Why equity market is falling : Opportunity or threat of crash
Before the market decline, we posted a video in which we provided a timely update, suggesting that a market fall was possible and that small and mid-cap stocks would be affected.
We also discussed how to adjust our investment strategy in case of a market downturn.
In this blog, we will conduct a comprehensive analysis to understand the reasons behind the market decline and what is currently happening. Our goal is to help you avoid repeating past mistakes in your investments.
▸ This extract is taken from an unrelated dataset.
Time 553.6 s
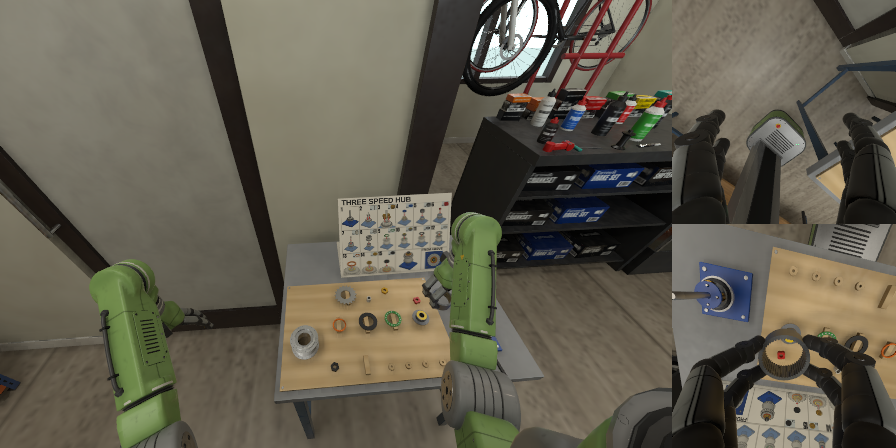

First, we must understand that the stock market is influenced by two main factors: Liquidity and Sentiments.
Liquidity refers to the low of money in and out of the market, while sentiments reflects investors attitude towards the market. Both of these factors are inter wined with economic growth.
It’s confirmed that a market crash occurs when liquidity and sentiments both turn negative. Therefore, we need to assess the current situations regarding liquidity and sentiments, which will depend on the state of economic conditions.
Now, let’s look at three significant global events that could have a substantial impact on the markets.
1. Geopolitical conflicts
First, there are ongoing geopolitical issues, including the Russia-Ukraine war and the Israel-Hamas conflict.
Our understanding and research indicate that Russia and china may have long-term intentions in these conflicts, possibly aimed at challenging the U.S. and the U.K., with the goal of becoming artic superpowers.
This could involve controlling resources an d established export corridors to gain global dominance.
The Israel-Hamas conflict appears to be a regional war, where the U.S. and Israel seek to maintain control in the middle east.
While we may not be political experts, we want to understand the potential impact of these conflicts on India and the stock market.
In both of these wars, the most significant impact is likely to be on oil prices, as India is major oil-importing country.
Rising oil prices can lead to higher inflation, which is detrimental to both the general public and corporations.
However, recent developments, such as oil supply cuts by Saudi Arabia and Russia, may affect oil prices globally.
Additionally, Russia is demanding that India pay for oil in Chinese currency, which could have implications for India’s oil imports.
Furthermore, India’s long-term plans for establishing export and import corridors to the middle East and Europe may be affected by these geopolitical conflicts, potentially impacting the country’s economic growth.
In long-term, these factors could lead to weak sentiments among foreign and domestic institutions in the Indian Market, although the impact is expected to be gradual.
U.S. Debt Problem
The united states have a history of driving economic growth through credit. In challenging times, they inject money into the economy, a strategy known as quantitative easing. However, this time, expected growth did not materialize, leading to significant increase in the U.S. debt-to-GDP ratio and uncontrolled inflation.
To combat this, the U.S. is raising interest rate to curb inflation. This move has pushed bonds yields to a 16-year high.
When interest rate rise, bond prices fall, making existing bonds less attractive.
This affects bond yields, making them more appealing to investors.
As a result, institutional and foreign investors are shifting their investments from equities to bonds, leading to lower liquidity in the equity markets.
Chinese Economic Ups and Downs
China’s economic growth heavily relies on manufacturing exports and internal infrastructure development.
After supply chain disruptions caused by the pandemic, global companies started considering alternatives to relying solely on china.
This led to a decline in china’s economic growth and a drop in real estate prices. Foreign investors shifted their investments from china to India, affecting India’s stock market.
However, China has reopened its economy and provided stimulus, resulting in a resurgence of its economic growth.
This could negatively impact India’s economy and increase volatility in the stock market if foreign investors develop positive sentiments for china.
Main points to consider
So, in this particular situation what should investor do, should you ignore or invest in small cap and Mid-cap, the best thing is that for long term you can do Online SIP.
Do not panic and withdraw money.
Instead, you can shift money to safe asset classes or categories like debt or hybrid funds.
Prefer good funds that manages fund well and whose track record is good.
And lastly, increase the patience to tolerate risk.
A combination of high oil prices, rising U.S. yields, and china’s growth revival presents challenges for the Indian economy and stock market.
However, India’s strong domestic economic factors, government policies, infrastructure development, credit growth, and positive consumer sentiments may provide support.
The reserve bank of India has managed liquidity well, and a significant market crash is only expected if global conditions worsen. Otherwise, a time correction is more likely, with the market neither experiencing a significant decline nor rising sharply.
As an investor, it’s essential to manage your investments considering these global and market conditions.